What You ‘Audit’ Know about Finances

All of you received your tax forms already. The government is on the ball when it comes to its finances, or at least when it comes to getting its finances from us. And a big part of your reporting is going to depend on how well you have maintained your records. The same goes for nonprofits – their record keeping is important to donor tax returns and to their own reporting.

So at tax time let’s look at some of the issues that are important in a functioning nonprofit. First, those donor tax receipts – so important to your donors. That is why financial records management is so important to nonprofits. An agency should have appropriate financial controls in place to receive, record and acknowledge donations. Each donor has the right to expect proper acknowledgment of donations, whether these donations were cash, stock, property or “in-kind” donations. Whether an agency manages this income with computer software or the old fashioned way, the Board has the responsibility to see that a ”fail-safe” process is in place.

The nonprofit has tax responsibilities of its own. All non profits with receipts over $25,000 are required to file an IRS Form 990. Failure to file or omissions in filing may result in penalties. There are also tax liabilities for any nonprofit that runs a business to help support its mission. If the nonprofit has staff, there is the inevitable need for all the record keeping that comes with paying salaries. A nonprofit is like any other business in that respect. Taxes must be paid, money transferred to IRA type accounts and funds directed to medical benefits.

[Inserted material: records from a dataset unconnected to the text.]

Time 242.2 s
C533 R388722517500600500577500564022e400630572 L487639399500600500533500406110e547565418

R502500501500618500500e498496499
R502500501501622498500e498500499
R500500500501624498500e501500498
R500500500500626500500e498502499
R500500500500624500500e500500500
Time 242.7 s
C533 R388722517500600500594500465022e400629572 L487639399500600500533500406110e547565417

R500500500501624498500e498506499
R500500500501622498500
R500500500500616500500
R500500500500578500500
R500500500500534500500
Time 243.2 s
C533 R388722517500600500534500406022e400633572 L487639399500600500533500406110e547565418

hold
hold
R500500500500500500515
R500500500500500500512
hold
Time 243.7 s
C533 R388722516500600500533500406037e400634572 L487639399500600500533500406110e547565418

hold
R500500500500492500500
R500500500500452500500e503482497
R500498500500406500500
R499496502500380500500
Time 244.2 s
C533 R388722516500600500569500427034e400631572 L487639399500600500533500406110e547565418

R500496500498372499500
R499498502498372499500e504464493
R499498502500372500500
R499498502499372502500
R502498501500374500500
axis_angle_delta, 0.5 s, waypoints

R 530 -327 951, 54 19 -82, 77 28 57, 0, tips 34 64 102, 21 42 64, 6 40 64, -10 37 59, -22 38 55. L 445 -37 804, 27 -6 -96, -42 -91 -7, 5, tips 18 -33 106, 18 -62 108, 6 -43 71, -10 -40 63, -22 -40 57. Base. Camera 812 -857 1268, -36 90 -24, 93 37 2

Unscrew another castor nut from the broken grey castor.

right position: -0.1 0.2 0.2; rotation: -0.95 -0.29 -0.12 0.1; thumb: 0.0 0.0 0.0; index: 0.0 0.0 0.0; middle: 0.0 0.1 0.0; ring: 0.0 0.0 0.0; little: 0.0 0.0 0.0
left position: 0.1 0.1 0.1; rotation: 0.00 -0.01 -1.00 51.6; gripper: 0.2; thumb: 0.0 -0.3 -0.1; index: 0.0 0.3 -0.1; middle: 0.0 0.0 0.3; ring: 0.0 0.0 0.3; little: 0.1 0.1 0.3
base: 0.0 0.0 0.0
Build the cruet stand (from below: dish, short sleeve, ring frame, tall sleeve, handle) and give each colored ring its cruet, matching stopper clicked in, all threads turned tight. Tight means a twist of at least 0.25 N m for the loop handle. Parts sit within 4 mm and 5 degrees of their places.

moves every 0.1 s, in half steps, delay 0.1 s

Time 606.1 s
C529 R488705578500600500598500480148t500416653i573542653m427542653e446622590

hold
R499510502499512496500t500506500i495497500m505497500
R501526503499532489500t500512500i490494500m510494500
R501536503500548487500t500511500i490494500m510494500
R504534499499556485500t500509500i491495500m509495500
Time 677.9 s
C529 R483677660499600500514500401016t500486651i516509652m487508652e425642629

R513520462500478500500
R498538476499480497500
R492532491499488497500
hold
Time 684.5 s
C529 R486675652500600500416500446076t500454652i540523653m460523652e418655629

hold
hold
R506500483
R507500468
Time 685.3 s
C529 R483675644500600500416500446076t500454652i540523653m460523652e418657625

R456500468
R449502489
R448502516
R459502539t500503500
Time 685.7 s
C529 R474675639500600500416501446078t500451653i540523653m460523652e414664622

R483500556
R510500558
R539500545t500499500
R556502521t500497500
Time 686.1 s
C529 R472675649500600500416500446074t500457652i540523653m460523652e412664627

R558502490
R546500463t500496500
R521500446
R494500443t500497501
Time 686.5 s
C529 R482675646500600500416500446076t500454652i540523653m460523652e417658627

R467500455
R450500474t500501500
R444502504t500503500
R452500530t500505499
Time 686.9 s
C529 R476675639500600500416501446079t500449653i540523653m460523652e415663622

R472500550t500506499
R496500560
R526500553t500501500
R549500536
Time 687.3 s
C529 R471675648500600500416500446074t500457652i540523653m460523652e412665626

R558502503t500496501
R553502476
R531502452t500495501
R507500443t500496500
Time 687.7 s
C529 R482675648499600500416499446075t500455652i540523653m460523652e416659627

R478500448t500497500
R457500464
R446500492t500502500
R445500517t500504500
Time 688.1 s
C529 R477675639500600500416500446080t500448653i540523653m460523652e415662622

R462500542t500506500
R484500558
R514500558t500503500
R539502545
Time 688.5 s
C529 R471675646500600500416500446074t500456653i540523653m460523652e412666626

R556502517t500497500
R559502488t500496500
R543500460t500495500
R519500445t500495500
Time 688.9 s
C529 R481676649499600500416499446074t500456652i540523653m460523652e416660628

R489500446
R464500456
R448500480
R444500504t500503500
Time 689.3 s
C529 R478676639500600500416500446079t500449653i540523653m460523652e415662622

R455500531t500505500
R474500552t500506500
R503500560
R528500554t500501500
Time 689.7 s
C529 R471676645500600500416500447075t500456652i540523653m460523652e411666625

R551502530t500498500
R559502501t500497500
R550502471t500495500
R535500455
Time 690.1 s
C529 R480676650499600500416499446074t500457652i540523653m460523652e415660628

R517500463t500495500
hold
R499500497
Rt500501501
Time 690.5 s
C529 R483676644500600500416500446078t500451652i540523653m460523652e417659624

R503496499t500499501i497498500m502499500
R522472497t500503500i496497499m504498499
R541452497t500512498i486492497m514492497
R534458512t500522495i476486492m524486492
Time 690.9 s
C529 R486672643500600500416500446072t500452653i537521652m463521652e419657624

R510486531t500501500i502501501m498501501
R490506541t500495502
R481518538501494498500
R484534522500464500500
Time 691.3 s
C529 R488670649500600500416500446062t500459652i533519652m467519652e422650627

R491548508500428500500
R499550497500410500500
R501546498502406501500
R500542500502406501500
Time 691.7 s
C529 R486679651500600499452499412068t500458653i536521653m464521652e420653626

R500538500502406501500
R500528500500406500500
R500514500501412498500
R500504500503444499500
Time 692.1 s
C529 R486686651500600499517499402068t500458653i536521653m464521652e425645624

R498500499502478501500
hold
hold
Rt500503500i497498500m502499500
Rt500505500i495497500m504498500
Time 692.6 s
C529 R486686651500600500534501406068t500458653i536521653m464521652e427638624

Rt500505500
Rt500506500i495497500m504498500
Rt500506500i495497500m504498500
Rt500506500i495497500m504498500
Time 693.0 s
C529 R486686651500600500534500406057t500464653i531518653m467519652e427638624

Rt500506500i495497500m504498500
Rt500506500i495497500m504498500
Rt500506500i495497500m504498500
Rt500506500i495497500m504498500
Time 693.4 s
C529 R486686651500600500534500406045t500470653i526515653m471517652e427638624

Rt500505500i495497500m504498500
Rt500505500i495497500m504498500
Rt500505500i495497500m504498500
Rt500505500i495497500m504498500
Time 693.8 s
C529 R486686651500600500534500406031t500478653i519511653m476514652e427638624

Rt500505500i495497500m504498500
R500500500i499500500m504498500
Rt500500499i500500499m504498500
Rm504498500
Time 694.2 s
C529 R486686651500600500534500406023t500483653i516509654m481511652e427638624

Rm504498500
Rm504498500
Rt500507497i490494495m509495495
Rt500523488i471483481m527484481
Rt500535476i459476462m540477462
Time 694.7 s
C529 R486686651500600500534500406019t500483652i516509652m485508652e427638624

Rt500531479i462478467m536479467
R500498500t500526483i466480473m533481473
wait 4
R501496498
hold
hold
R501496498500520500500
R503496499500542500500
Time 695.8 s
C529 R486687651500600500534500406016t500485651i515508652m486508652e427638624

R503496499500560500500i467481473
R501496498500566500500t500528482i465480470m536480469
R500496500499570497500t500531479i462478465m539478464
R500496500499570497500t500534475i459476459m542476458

Another financial question that a nonprofit Board must decide is when to have an audit. The audit is a concrete, professional assessment of the financial health and management of an agency. It is certainly appropriate when an agency reaches certain levels of income and activity. An audit is often necessary for agencies that apply for state and federal funds and is a requirement for many grants. For Henderson County nonprofits interested in certification by the Alliance for Human Services, an audit is required for all nonprofits with annual revenues in excess of $300,000 for a Level 1 accreditation, and an audit is required for all agencies seeking a Level 3 accreditation.

Many donors are also interested in reviewing the financial operations of an agency. There are other less costly options in lieu of an audit. They are a Review, looking at the agency but not in detail and does not come with a CPA opinion, and a Compilation, nothing more than putting information in order, somewhat like a financial statement, again with no CPA “blessing.” The decision to engage in an audit is one a board should weigh carefully.

Over the years, nonprofit finance management has gotten more complex. An audit will help a growing agency establish good financial controls. Some of the control issues revolve around who opens the mail, how donations are tracked, how restricted funds are managed and allocated, and how overall reporting is done. After all, a nonprofit is the one place where daily mail often includes checks from donors.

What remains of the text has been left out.